Countering Biliary Atresia: Sarah’s Story



Innovative surgery helped Sarah delay the need for a liver transplant.

Five-year-old Sarah Sirpenski loves watching TV shows about baking and can’t wait to give it a try herself. She enjoys spending time in her family’s kitchen, measuring imaginary cups of sugar and other ingredients, say her parents, Kate and Dan. One of his doctors even calls him “corn muffin” – although that fancy nickname has a far more serious inspiration than just a sweet treat.

“You would never know what she went through just by looking at her,” Dan says.
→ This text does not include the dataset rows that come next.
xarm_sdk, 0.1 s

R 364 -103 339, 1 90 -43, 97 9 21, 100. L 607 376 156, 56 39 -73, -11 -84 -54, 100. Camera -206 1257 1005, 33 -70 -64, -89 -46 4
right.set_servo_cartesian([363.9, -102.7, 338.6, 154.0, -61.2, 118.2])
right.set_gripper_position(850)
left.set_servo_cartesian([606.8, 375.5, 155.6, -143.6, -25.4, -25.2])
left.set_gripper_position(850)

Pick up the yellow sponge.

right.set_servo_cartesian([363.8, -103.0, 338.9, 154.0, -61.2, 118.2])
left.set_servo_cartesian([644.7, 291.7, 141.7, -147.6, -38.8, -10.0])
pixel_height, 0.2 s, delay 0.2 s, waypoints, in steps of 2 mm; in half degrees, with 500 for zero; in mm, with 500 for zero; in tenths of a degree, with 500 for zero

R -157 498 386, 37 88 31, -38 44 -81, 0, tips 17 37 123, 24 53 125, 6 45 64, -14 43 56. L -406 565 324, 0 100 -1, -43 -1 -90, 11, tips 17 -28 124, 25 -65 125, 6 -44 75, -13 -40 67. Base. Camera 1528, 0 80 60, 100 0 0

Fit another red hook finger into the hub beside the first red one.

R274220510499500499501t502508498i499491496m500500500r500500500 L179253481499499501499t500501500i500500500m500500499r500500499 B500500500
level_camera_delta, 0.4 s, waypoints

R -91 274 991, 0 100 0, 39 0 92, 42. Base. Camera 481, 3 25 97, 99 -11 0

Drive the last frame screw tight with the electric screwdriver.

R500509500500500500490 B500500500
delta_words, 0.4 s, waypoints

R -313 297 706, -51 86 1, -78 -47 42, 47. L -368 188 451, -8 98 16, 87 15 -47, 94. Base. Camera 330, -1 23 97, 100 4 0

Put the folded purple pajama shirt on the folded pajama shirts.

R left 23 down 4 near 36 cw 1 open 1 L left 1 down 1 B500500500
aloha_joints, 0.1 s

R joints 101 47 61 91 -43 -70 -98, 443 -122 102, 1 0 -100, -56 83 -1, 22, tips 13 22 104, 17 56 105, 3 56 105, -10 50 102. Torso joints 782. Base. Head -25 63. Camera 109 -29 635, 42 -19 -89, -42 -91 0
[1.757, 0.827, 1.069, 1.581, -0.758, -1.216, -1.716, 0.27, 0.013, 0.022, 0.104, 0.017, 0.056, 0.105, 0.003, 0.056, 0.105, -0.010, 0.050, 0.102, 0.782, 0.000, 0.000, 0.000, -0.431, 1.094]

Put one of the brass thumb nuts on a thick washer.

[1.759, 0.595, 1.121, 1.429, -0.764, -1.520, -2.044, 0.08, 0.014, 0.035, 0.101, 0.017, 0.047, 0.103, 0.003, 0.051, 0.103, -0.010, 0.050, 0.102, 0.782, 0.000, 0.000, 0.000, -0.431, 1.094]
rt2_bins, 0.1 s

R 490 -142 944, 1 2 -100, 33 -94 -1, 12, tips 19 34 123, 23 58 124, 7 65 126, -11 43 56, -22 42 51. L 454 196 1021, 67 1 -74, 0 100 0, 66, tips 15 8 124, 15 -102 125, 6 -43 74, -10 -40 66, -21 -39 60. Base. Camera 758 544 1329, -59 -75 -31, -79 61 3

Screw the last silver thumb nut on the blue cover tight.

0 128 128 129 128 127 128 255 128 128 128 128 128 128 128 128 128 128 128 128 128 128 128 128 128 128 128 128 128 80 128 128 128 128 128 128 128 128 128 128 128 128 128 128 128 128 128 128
Sarah's mother holds her like a baby.  Sarah was diagnosed with bile duct atresia.
Sarah with her mother, Kate.

From zero to sixty

When Sarah was born she seemed a bit jaundiced, a common occurrence in many infants.

But when a blood test revealed high levels of bilirubin – a yellow substance found in bile – his pediatrician recommended further evaluation to assess the health of his liver and gallbladder. Ultimately, the family had a probable diagnosis: bile duct atresia.

In biliary atresia, the most common cause of liver disease in newborns, a tube called the common bile duct is blocked or damaged, blocking the flow of bile. This can quickly lead to malnutrition and liver damage. Because biliary atresia can only be confirmed with surgery, Sarah had to undergo a Kasai portoenterostomy, a procedure that restores the drainage of the bile and connects the liver to the intestine. Her doctors referred her to the Center for Childhood Liver Disease at Boston Children’s Hospital.

“It seemed like one week we were talking to the Boston Children’s team and the next week Sarah was having surgery,” Dan explains. “Everything went from zero to sixty like lightning. “

Sarah, with bile duct atresia, wears a striped dress
“This first year and a half has been really tough,” says Kate. “We felt like we were on a treadmill going nowhere – just trying to survive.”

I’m just trying to survive

There was a reason time was running out: Even with surgery, liver damage associated with bile duct atresia may ultimately require a liver transplant. The Kasai procedure – performed by Dr Heung Bae Kim when Sarah was barely 2 months old – went extremely well, and for a while it seemed like Sarah was in the clear.

But this procedure cannot cure bile duct atresia. Instead, many children who have had a Kasai portoenterostomy early in life will still need a liver transplant because the inflammatory process in biliary atresia involves the bile ducts inside and out. outside the liver. Children with biliary atresia are also prone to cholangitis, an infection of the bile ducts.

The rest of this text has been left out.